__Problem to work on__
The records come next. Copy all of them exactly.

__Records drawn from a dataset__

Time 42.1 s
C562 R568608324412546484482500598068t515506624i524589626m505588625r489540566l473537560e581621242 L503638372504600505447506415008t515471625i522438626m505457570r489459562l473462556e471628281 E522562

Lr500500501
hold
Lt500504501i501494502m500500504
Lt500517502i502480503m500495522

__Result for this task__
Time 42.1 s
C562 R568608324412546484482500598068t515506624i524589626m505588625r489540566l473537560e581621242 L503638372504600505447506415008t515471625i522438626m505457570r489459562l473462556e471628281 E522562

Lr500500501
hold
Lt500504501i501494502m500500504
Lt500517502i502480503m500495522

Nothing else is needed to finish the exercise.